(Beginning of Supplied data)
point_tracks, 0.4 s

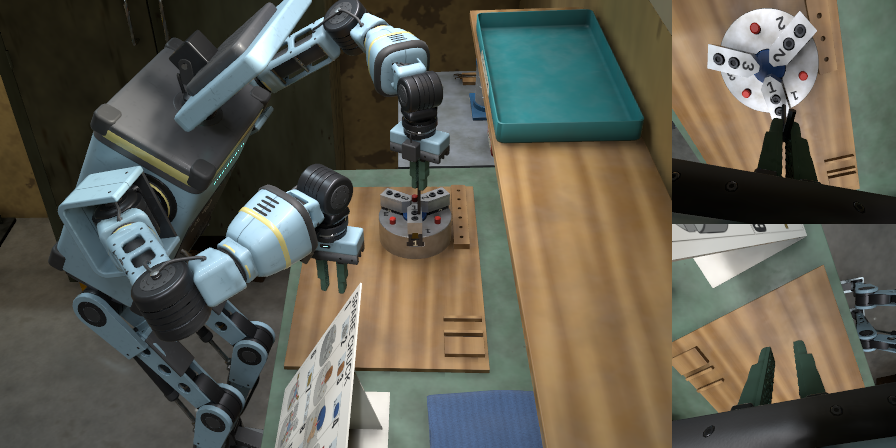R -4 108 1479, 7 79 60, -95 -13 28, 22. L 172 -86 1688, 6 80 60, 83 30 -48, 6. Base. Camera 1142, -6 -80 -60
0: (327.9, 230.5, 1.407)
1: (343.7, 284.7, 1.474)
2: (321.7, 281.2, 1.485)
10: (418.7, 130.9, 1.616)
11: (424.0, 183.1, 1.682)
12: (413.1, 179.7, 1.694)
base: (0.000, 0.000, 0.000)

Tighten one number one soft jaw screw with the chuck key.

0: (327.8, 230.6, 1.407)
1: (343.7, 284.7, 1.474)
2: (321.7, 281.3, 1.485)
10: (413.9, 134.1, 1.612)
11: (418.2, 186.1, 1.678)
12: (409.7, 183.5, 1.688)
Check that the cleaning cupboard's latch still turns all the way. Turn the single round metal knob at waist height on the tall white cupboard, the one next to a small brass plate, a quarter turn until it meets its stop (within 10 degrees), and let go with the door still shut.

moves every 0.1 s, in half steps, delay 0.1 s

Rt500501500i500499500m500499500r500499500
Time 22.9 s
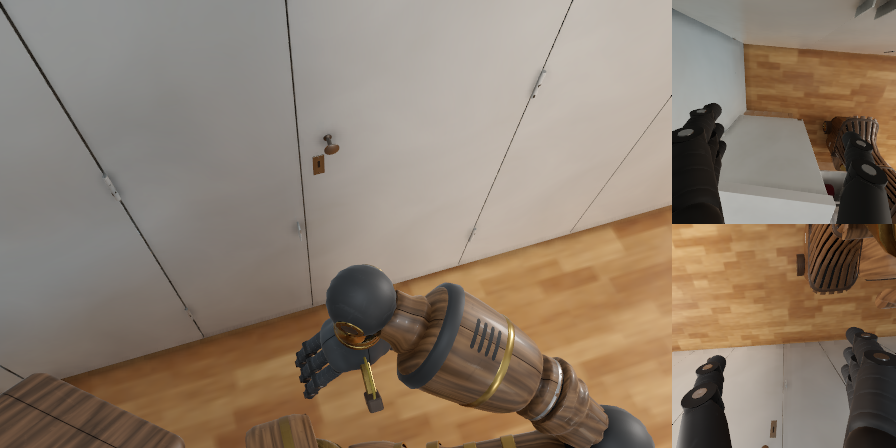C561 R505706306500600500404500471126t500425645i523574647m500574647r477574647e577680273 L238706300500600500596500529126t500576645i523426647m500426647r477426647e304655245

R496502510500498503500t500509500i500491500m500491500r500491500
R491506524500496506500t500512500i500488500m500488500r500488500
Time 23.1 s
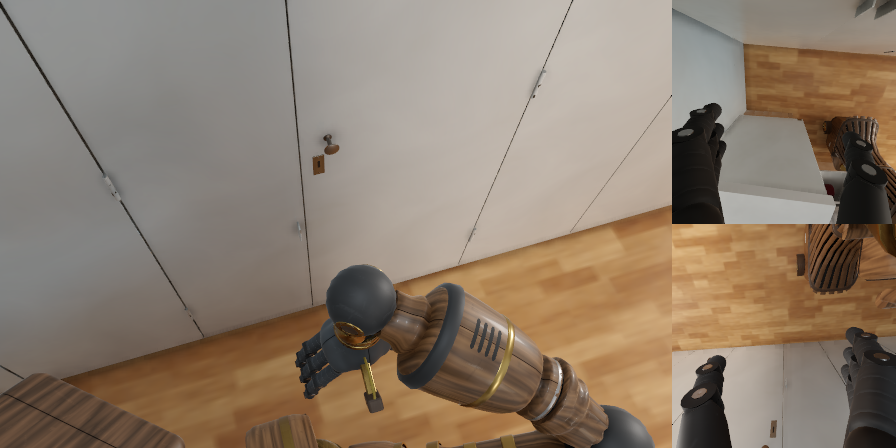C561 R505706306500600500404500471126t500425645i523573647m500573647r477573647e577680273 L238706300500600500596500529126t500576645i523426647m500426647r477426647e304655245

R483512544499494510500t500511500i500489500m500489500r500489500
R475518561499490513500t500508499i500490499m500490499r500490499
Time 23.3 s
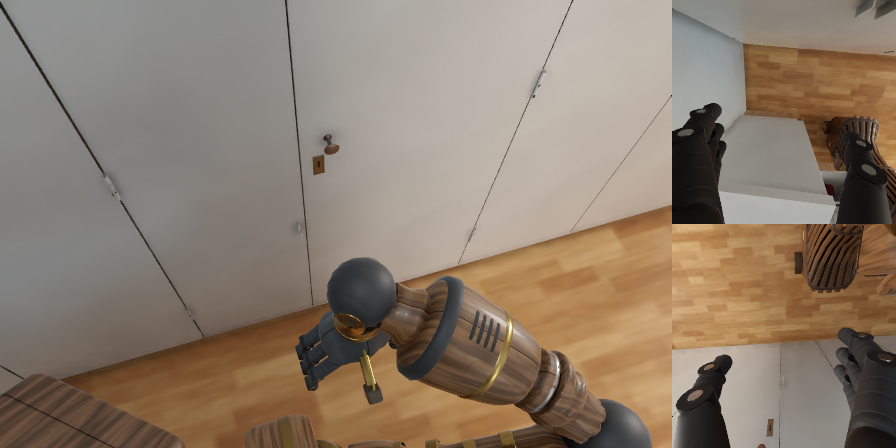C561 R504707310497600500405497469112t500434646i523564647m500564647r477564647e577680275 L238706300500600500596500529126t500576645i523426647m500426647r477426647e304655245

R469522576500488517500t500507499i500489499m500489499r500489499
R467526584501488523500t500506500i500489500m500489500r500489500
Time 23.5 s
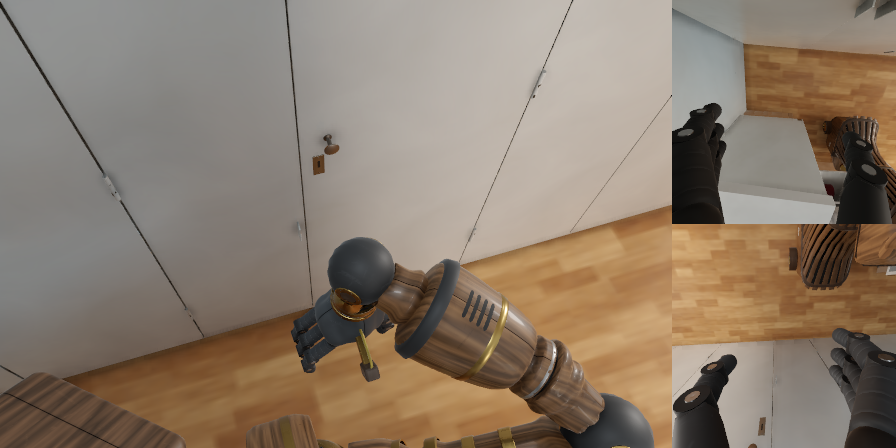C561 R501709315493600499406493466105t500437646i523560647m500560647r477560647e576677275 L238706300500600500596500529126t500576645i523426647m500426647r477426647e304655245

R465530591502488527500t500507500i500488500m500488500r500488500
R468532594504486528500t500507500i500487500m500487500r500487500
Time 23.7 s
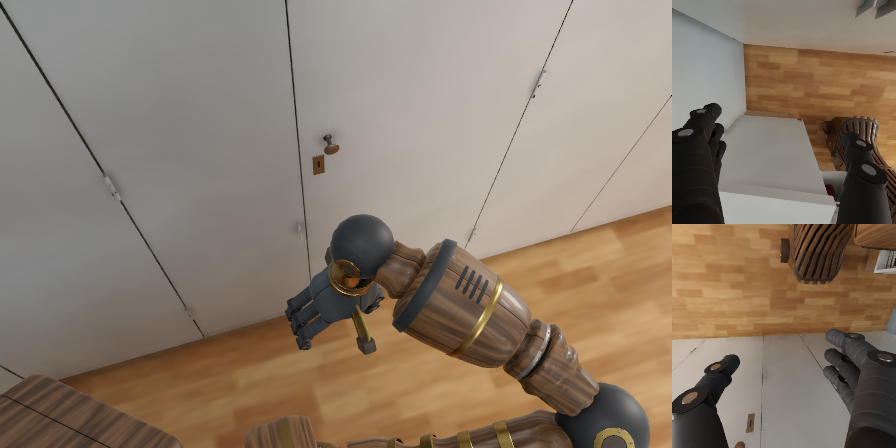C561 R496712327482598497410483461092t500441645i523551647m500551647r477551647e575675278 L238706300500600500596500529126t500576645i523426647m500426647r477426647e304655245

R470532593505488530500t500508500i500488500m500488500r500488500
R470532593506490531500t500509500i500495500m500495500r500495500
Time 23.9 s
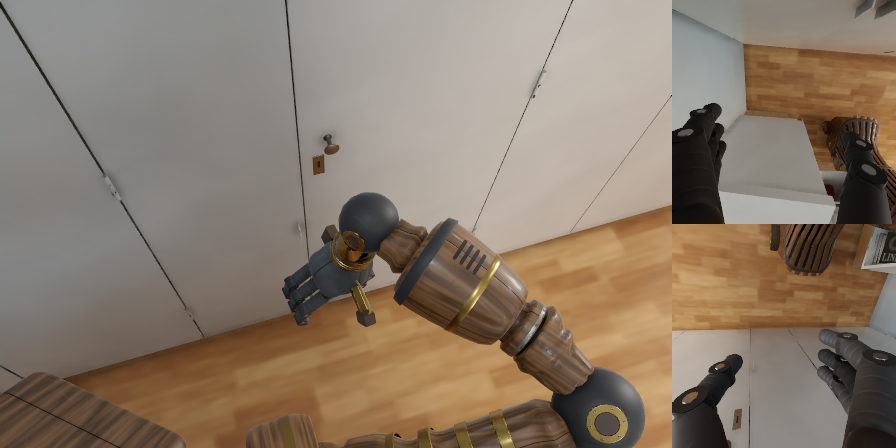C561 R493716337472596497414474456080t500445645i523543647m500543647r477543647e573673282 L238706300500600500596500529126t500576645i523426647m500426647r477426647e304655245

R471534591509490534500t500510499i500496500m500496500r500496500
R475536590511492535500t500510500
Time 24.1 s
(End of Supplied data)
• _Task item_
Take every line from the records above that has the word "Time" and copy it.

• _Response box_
Time 22.9 s
Time 23.1 s
Time 23.3 s
Time 23.5 s
Time 23.7 s
Time 23.9 s
Time 24.1 s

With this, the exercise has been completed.